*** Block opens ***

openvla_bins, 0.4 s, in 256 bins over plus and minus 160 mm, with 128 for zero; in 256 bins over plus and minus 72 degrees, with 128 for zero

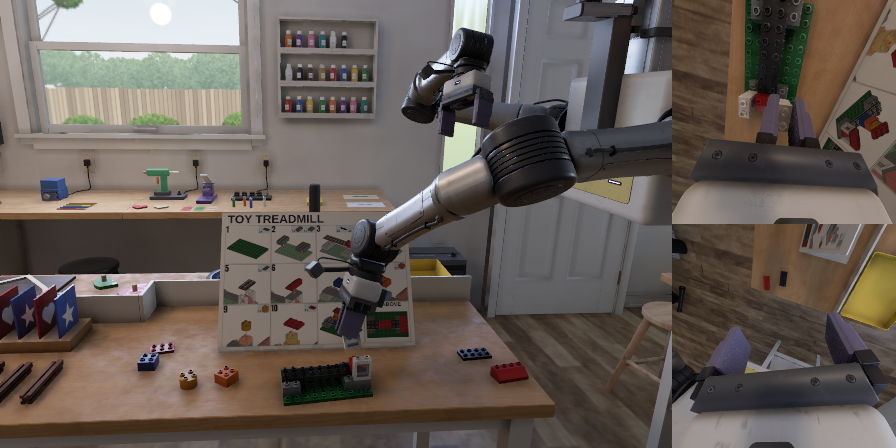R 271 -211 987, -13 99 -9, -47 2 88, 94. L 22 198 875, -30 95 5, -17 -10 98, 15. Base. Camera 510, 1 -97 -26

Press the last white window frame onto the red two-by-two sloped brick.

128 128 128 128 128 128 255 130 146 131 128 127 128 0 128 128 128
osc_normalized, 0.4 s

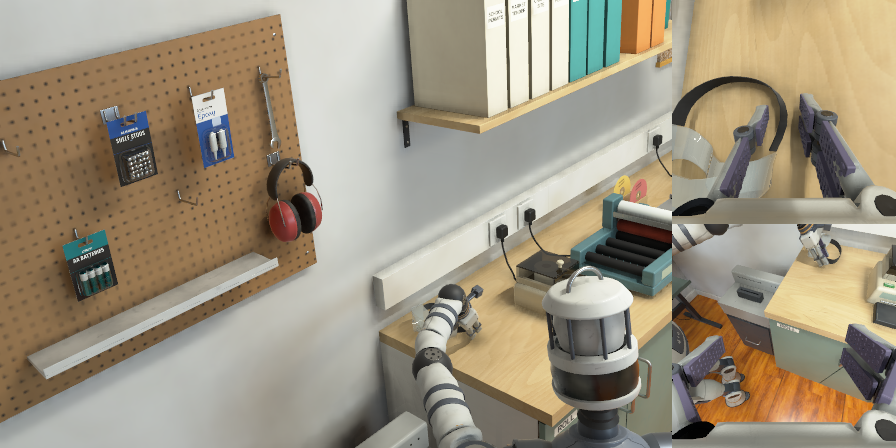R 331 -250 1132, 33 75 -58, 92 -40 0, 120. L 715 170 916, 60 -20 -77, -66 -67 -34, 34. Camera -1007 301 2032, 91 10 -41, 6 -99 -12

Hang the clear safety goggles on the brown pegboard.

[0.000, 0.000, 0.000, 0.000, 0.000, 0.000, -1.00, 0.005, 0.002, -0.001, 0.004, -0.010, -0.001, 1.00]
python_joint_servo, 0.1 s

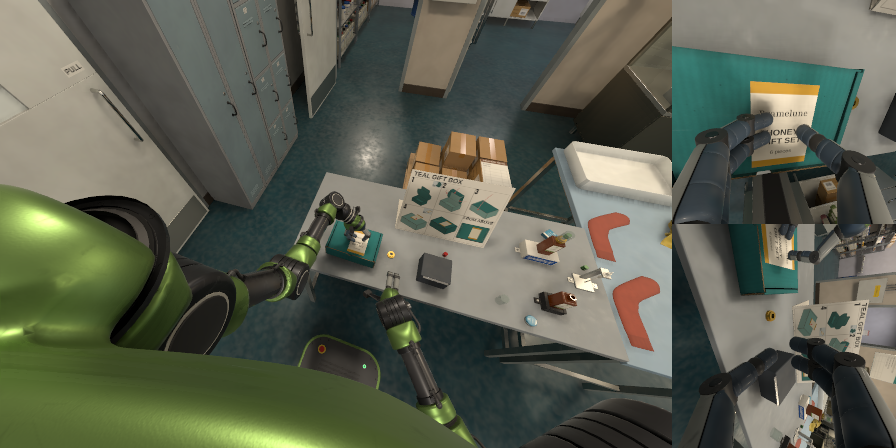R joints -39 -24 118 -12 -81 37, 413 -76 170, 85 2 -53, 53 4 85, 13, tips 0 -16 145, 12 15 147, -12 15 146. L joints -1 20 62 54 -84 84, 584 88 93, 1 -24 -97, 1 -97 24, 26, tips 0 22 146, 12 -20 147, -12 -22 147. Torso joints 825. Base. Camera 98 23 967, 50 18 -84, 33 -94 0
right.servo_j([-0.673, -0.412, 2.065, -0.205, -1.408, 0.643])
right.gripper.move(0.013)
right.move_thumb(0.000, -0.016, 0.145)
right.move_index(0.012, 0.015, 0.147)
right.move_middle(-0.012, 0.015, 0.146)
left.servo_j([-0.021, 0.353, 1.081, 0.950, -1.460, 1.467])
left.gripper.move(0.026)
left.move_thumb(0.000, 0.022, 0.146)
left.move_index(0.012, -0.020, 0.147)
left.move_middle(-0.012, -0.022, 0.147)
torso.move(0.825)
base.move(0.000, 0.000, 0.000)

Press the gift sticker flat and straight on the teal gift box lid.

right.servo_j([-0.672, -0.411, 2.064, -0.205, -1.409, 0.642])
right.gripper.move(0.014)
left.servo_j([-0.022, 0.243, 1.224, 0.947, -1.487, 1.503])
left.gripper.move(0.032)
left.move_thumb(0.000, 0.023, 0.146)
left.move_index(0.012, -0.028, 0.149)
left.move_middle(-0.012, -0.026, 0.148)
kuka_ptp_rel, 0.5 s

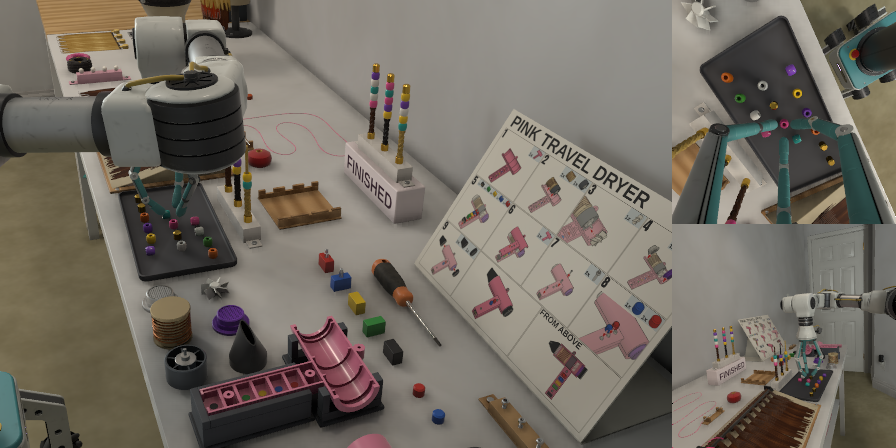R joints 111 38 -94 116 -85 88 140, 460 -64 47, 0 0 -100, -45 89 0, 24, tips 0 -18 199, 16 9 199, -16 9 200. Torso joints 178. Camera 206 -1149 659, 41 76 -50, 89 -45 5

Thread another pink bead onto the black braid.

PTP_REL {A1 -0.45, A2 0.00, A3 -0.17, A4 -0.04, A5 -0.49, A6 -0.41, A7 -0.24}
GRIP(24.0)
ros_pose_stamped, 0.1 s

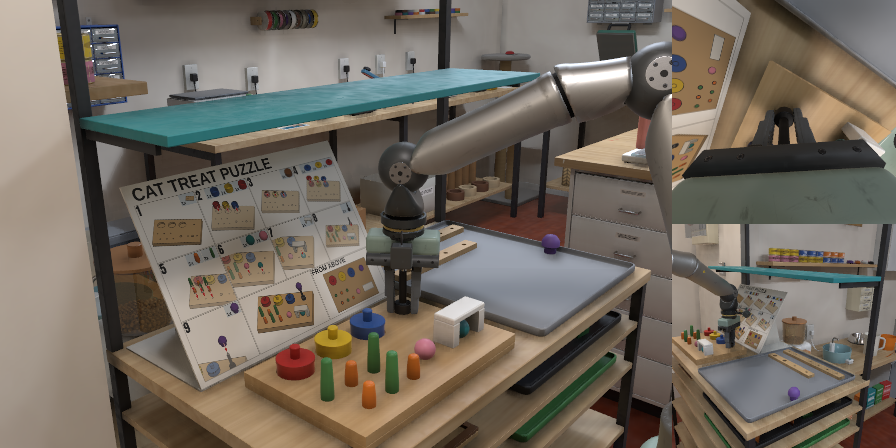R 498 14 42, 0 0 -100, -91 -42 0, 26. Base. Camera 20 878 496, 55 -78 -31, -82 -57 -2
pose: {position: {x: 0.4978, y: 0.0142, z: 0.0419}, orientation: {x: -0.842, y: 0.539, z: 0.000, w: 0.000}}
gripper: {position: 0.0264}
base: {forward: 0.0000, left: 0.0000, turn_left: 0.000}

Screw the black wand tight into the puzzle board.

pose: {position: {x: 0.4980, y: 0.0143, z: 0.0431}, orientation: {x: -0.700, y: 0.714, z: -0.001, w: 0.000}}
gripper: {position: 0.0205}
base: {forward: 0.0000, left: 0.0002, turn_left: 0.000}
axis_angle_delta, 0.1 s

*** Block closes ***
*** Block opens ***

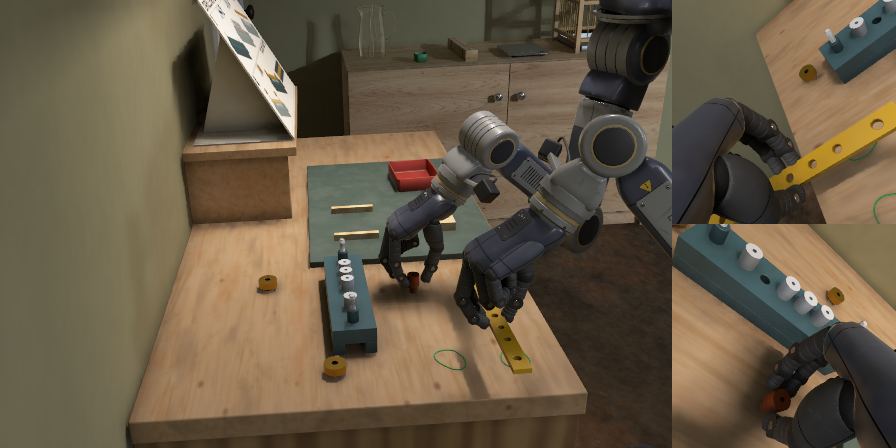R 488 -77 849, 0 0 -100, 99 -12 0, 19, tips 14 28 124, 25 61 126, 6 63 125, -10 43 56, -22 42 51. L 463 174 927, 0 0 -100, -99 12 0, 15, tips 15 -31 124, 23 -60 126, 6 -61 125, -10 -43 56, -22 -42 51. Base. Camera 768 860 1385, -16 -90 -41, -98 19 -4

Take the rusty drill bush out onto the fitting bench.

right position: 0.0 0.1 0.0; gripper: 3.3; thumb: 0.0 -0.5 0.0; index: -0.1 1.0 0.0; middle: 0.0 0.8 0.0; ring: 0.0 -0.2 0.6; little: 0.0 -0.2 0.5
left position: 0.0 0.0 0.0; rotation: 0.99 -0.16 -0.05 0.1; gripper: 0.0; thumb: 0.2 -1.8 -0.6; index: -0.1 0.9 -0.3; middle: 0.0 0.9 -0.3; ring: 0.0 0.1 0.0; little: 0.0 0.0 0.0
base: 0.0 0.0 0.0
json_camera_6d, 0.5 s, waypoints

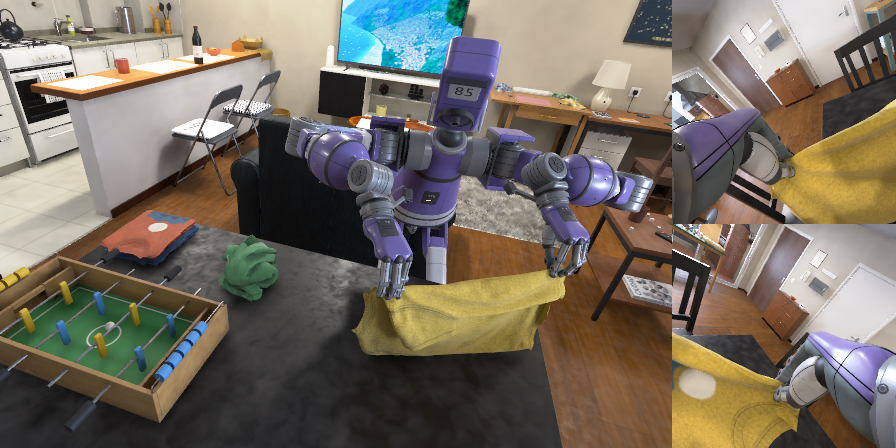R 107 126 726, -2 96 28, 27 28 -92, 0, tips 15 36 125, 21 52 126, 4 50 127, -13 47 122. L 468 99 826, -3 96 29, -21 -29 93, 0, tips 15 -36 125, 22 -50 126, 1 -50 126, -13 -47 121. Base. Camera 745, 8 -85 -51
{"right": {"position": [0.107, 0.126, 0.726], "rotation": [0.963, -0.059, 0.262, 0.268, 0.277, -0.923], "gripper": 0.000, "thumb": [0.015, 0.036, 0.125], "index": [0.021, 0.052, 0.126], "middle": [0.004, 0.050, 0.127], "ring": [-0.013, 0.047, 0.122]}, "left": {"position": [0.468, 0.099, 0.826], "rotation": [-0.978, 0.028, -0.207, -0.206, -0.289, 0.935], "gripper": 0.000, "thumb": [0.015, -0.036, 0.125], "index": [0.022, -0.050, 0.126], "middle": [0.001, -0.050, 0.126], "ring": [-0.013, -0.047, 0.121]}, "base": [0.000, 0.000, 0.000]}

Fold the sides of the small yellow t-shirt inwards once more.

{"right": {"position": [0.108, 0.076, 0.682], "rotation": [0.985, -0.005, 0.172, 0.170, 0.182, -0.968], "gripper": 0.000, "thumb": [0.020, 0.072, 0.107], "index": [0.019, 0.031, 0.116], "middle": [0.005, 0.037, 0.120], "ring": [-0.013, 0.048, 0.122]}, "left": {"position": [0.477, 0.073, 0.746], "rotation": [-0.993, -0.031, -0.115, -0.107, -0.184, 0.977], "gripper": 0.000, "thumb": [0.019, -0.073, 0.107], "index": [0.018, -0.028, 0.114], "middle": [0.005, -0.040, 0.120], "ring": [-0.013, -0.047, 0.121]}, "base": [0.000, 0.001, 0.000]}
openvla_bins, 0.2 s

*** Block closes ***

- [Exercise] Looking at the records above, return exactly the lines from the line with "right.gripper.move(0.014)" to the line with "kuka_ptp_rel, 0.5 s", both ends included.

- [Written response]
right.gripper.move(0.014)
left.servo_j([-0.022, 0.243, 1.224, 0.947, -1.487, 1.503])
left.gripper.move(0.032)
left.move_thumb(0.000, 0.023, 0.146)
left.move_index(0.012, -0.028, 0.149)
left.move_middle(-0.012, -0.026, 0.148)
kuka_ptp_rel, 0.5 s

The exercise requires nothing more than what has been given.